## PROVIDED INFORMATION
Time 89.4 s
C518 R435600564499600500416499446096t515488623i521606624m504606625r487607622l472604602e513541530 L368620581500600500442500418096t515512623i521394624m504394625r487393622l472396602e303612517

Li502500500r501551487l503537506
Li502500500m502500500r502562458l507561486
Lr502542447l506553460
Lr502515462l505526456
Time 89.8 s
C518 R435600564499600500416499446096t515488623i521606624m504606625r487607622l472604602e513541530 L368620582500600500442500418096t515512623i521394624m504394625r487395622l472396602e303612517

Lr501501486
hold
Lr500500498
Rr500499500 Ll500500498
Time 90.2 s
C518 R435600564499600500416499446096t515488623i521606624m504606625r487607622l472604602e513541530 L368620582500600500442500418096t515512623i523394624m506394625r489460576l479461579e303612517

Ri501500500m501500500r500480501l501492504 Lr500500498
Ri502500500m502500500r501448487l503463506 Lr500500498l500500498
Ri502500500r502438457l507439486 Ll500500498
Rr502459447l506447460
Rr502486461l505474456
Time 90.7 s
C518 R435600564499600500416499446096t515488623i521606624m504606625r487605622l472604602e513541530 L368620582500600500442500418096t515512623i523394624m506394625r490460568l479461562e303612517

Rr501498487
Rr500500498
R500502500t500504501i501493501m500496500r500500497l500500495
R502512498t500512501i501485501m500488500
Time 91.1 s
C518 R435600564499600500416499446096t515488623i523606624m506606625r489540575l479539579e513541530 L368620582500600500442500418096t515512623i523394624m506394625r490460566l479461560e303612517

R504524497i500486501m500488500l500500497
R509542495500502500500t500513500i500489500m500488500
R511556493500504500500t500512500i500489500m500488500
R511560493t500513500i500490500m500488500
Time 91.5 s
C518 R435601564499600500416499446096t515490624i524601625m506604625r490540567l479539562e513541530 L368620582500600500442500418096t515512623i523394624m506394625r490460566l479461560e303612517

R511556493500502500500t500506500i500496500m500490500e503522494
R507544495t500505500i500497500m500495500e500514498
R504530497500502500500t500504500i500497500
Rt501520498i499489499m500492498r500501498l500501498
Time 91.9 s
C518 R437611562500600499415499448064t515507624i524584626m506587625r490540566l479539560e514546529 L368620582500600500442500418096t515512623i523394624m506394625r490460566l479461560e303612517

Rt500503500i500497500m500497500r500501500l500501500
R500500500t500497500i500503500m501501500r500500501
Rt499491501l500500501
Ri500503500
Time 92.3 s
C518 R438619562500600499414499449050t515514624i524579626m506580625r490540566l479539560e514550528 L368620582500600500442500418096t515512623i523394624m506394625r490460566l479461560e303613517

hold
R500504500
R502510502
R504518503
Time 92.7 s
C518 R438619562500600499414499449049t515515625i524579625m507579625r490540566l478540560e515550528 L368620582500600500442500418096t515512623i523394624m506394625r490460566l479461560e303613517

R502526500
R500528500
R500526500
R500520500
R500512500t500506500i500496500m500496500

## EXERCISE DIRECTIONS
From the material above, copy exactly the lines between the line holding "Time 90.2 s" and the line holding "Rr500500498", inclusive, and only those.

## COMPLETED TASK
Time 90.2 s
C518 R435600564499600500416499446096t515488623i521606624m504606625r487607622l472604602e513541530 L368620582500600500442500418096t515512623i523394624m506394625r489460576l479461579e303612517

Ri501500500m501500500r500480501l501492504 Lr500500498
Ri502500500m502500500r501448487l503463506 Lr500500498l500500498
Ri502500500r502438457l507439486 Ll500500498
Rr502459447l506447460
Rr502486461l505474456
Time 90.7 s
C518 R435600564499600500416499446096t515488623i521606624m504606625r487605622l472604602e513541530 L368620582500600500442500418096t515512623i523394624m506394625r490460568l479461562e303612517

Rr501498487
Rr500500498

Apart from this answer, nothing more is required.